While Robbie was out with Billy, Edie searched his room. Under his bed amid dirty shoes, cricket balls, wickets, marbles, a football and dead spider, she found three very smelly socks in varying shades of brown and black, which she picked up between the tips of her thumb and forefinger and placed under his pillow. She washed her hands, came back and searched his wardrobe. At the back, under cricket pads, gloves, a slingshot, train set and old jersey, she found a cardboard box marked in large black capitals:

R. D. MCKECHNIE
PRIVATE AND CONFIDENTIAL
KEEP OUT!

Inside were two slim soft-covered booklets –
The Shadow
and
God or Mammon?
– and a collection of tracts, home-made cards and letters:

Sunnyside Lunatic Asylum,
29 August 1909

Dear Robbie, – Thanks for yours of the 19 August. I remember your father well and was sad to hear of his passing. I still recall his hospitality and excellent conversation. You must not let this loss set you back, as would be the case of lesser mortals. Your father was a true Briton and you would do well to follow his example.
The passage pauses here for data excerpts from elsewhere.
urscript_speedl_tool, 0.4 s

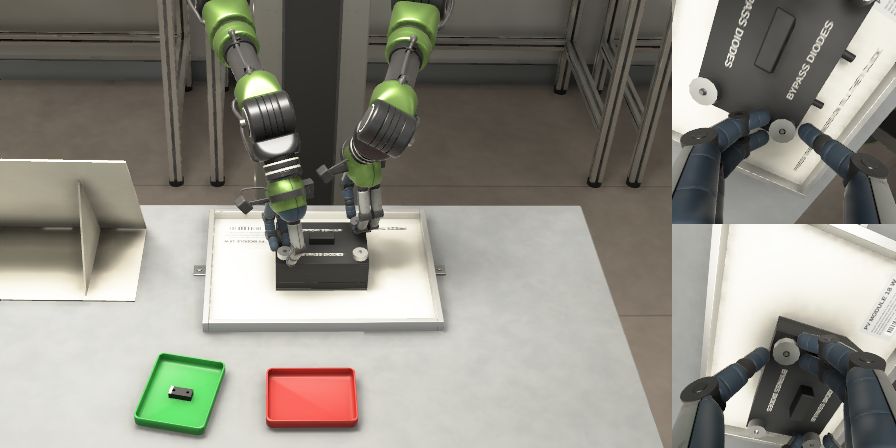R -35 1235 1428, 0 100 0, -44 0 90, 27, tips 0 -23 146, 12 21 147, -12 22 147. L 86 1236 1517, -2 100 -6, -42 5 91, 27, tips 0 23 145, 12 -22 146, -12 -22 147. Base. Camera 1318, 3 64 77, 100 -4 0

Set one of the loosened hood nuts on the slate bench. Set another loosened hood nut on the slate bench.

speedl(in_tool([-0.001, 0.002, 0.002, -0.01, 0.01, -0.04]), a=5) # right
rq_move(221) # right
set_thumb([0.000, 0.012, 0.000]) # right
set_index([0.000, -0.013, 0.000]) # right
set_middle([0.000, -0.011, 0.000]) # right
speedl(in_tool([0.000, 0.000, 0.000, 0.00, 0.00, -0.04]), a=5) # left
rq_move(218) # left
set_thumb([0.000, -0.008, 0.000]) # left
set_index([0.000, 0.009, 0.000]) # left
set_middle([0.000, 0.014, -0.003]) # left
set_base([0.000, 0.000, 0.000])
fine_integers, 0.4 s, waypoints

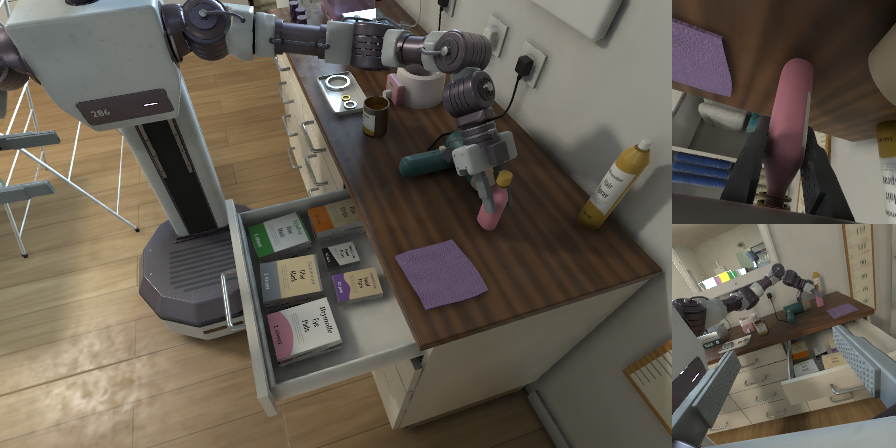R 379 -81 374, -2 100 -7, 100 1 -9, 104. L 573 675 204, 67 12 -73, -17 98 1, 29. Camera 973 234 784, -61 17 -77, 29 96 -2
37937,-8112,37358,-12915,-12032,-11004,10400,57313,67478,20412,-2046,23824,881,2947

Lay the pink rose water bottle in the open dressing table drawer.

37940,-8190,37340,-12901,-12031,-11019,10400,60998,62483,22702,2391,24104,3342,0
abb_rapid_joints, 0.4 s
I enclose my books and a card which I have made for your instruction.

With every good wish,

Yours as ever,

Lionel Terry.

The Shadow
had a watercolour on its cover, all black and grey and off-whites. In the top left corner, a man with mad, pinprick eyes flew in the air, holding a scimitar high over his head, ready to sweep down from the clouds and strike. Below, only spires, domed roofs and crosses were visible. Inside were the words:

To
my Brother Britons
I Dedicate this Work
L. T.
July, 1904

then a prayer, an introduction which continued for eleven pages, and a long rhyming poem full of words like
vile traducer
,
plague-fraught offal of the earth
and
stinking swamp of black iniquity
.

A card read:

Many fools have many moods,
And follies great and small,
But the fools who swallow foreign foods,
Are the biggest fools of all!

Another:

The patriot is governed by his brain, the traitor by his stomach.

Edie put the cards, letters, everything back in the box in exactly the same order. Replaced the box in the wardrobe.

That night she found Teddy. He was in the top drawer of her dresser, one of her own stockings pulled over his head.